In 1957 a group of Western businesses formed the Fria aluminium production company, although Pechiney was in charge of construction and operations. In 1973 it became Friguia, a joint venture, with Guinea holding a majority stake (51%). In 1997 Pechiney withdrew, selling the business to the state for the nominal price of $1. In 2003 the factory was privatised and sold to Rusal.

Under a cloud of bauxite dust, Fria resembles any European factory town with chimney stacks and blast furnaces, workers’ housing estates (varying in quality according to their qualifications), and community projects: a sports stadium, a swimming pool and youth centres – symbols of Pechiney’s paternalism.

Guinea has almost 16 billion tons of bauxite – an ore used to make aluminium. This is about one third of the world’s known reserves. It could continue producing at the current rate for another 1 600 years. This year bauxite, along with iron, diamonds and gold, provided 20% of Guinea’s GDP and 80% of its exports.

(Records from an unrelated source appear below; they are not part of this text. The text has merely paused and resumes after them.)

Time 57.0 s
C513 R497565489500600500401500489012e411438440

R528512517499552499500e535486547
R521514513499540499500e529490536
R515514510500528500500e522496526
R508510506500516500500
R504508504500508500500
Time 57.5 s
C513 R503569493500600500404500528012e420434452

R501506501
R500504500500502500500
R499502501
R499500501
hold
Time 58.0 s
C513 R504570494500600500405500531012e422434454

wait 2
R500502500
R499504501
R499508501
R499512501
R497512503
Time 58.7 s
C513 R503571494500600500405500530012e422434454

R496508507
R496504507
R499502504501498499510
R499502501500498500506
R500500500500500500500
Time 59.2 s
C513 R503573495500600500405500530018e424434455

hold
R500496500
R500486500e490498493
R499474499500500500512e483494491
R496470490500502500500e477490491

When commodity prices plummeted last year, management stopped replacing worn-out machine parts. “We’re having to make do as best we can, replacing one broken part with a part from another machine,” says an employee. “Suppliers have stopped delivering altogether because so many bills remain unpaid.”

The financial crisis is the reason the company gives for not raising salaries: it is one of the few employers in Guinea who do not pay the national minimum wage of $324. Its staff bulletin, The Voice of Rusal, urges the plant’s 1?200 employees and 1?600 subcontractors to take more responsibility. “If everyone took their responsibilities seriously, our refinery would run more smoothly,” it reported last year.

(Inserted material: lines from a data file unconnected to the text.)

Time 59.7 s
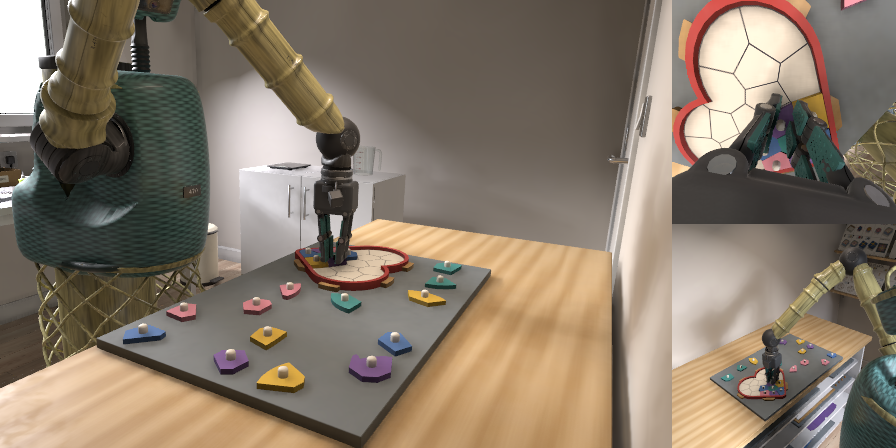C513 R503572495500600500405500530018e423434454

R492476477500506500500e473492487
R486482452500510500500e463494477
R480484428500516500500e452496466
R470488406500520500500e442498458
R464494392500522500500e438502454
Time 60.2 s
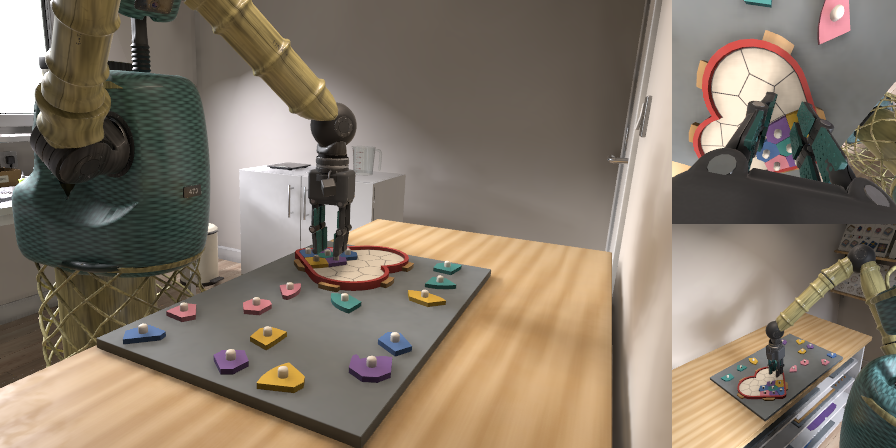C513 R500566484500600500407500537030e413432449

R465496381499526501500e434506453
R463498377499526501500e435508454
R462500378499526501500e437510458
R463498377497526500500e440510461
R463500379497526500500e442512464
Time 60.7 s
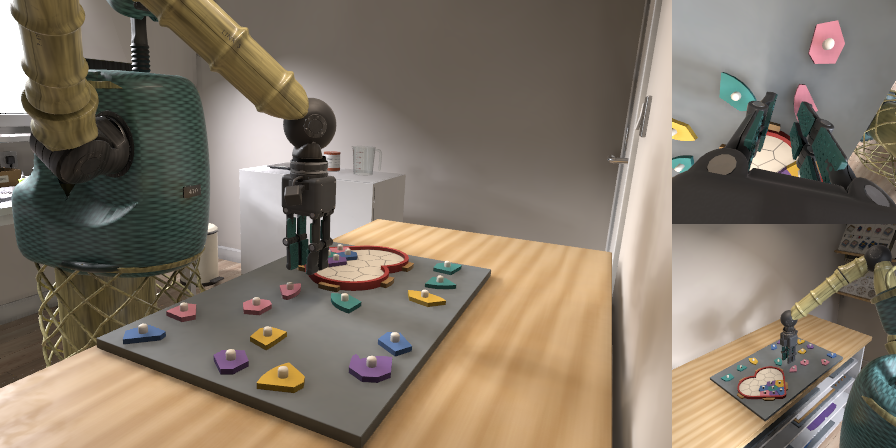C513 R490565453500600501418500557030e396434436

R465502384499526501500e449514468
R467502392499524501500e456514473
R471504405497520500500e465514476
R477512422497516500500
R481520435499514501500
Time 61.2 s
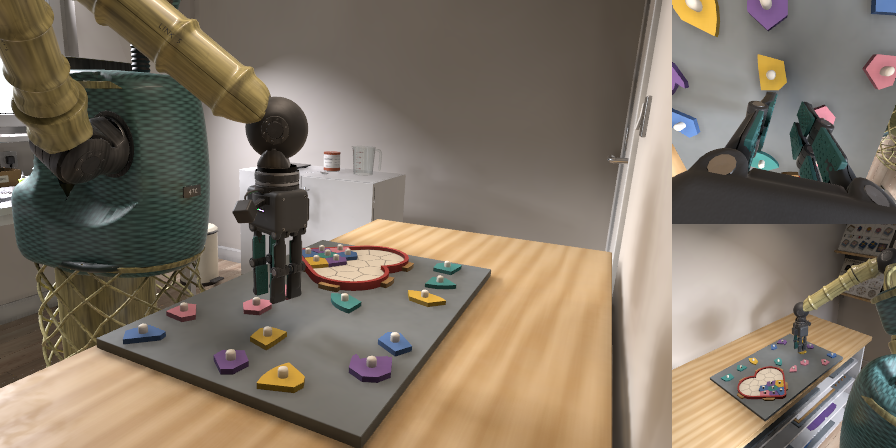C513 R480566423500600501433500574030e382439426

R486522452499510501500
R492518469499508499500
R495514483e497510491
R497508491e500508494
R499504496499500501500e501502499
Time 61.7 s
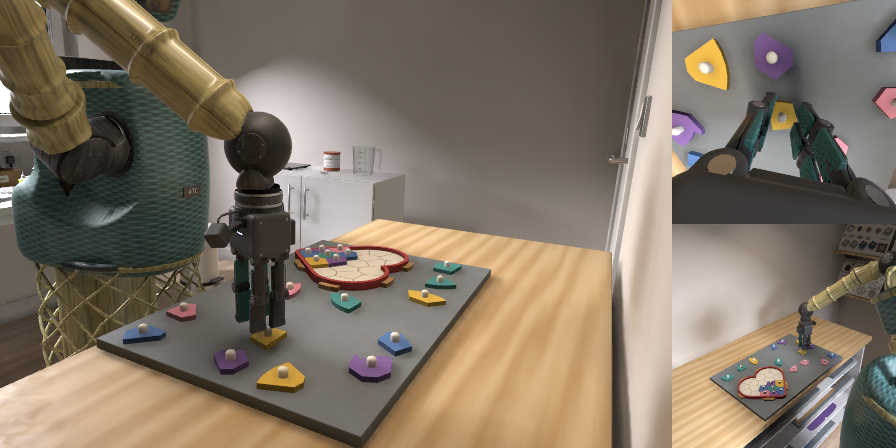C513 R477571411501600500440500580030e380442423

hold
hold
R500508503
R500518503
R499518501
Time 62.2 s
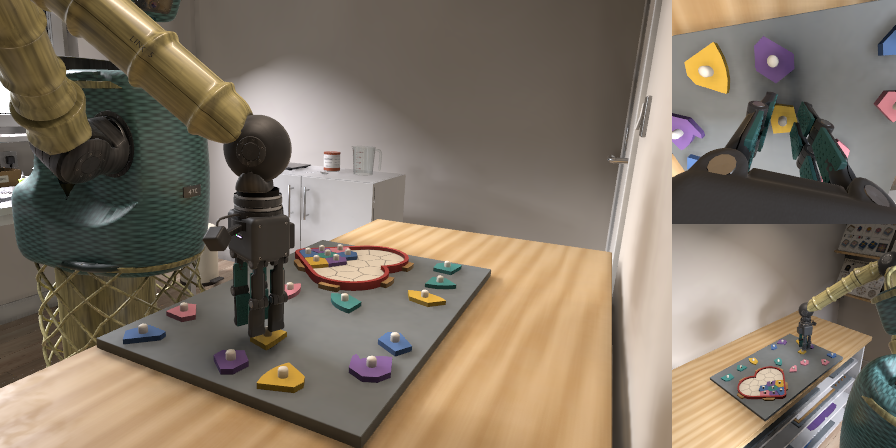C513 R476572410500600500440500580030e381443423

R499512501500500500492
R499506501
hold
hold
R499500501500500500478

Instead of complaining about the poor state of the equipment and the remoteness of the Russians (who have given no management posts to Guineans), the bulletin says workers should ask themselves: “What can I do to help the refinery in this difficult time?”

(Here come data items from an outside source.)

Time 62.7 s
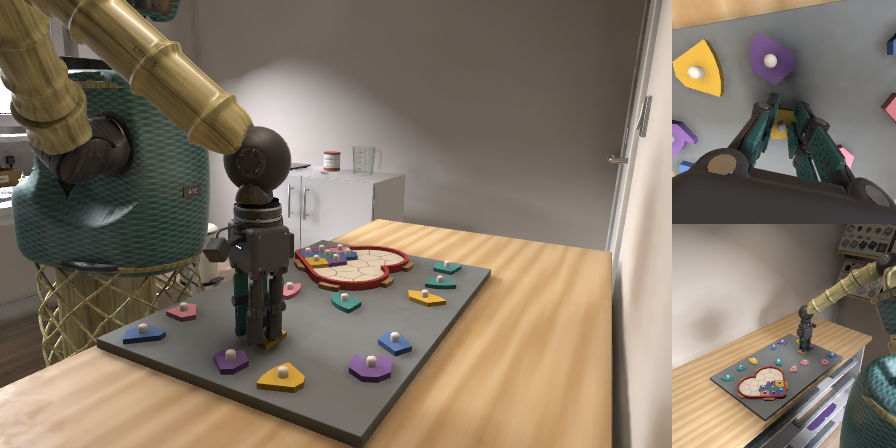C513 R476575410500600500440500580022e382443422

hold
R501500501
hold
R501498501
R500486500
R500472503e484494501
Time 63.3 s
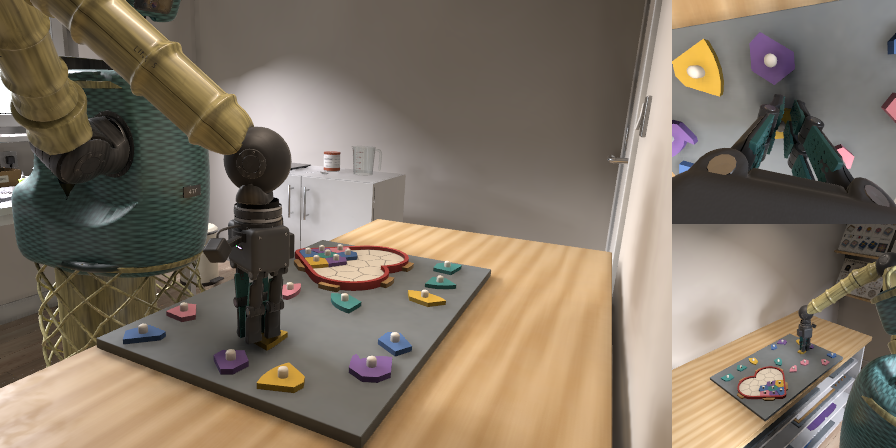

A year earlier, when people in the town protested about frequent power cuts, Rusal organised a children’s drawing competition on the theme “How to save electricity”.

Ibrahima Diallo Taribé, a stationmaster who used to work for Pechiney, says he may not know much about the global aluminium market, but he does know that last year, Rusal became the second-biggest company in the sector. Its boss, Oleg Deripaska, is the 10th-richest man in Russia and is close to Vladimir Putin.

As Genady Ulyanich, the company’s head of communications, puts the finishing touches to the latest edition of The Voice of Rusal (which he sends to Russia for approval), he points out: “In Moscow they don’t realise that most workers here are fathers with dozens of mouths to feed.”

He predicts the Chinese will take over once Rusal leaves.

In April this year the workers at Fria went on strike. They appealed for help from Guinea’s new president Captain Moussa Dadis Camara. He took power from the late president Lansana Conté in a coup last December.

Camara rebuked Rusal, but told the workers to return to the factory. In June the lowest salaries were raised by $59.

But workers are not taken in by the company’s talk of belt-tightening: “The Russians say we have to accept bad living conditions if we don’t want them to leave – that’s blackmail!” says Mamadi Kourouma, a member of the factory’s main trade union, the CGSL. “When they came they promised to preserve our benefits. But all they talk about is making cuts. In the past our accommodation was maintained by the company, there were no power cuts and there was a grocery store where we could buy subsidised food.”

He’s 29 years old and only remembers the end of the Pechiney regime, but like everyone else he idealises the French company and resents the Russian one.

Many of the benefits the locals used to enjoy are being lost. While they have a brand new training centre, and accommodation remains free; the children’s nursery is closed, the swimming pool, athletics tracks and sports stadium have fallen into disrepair, water and electricity are now rationed and the bus service to Conakry has been subcontracted. The Pechiney hospital, as the locals still call it, long recognised as the best in Guinea, is no longer regularly supplied with medicine.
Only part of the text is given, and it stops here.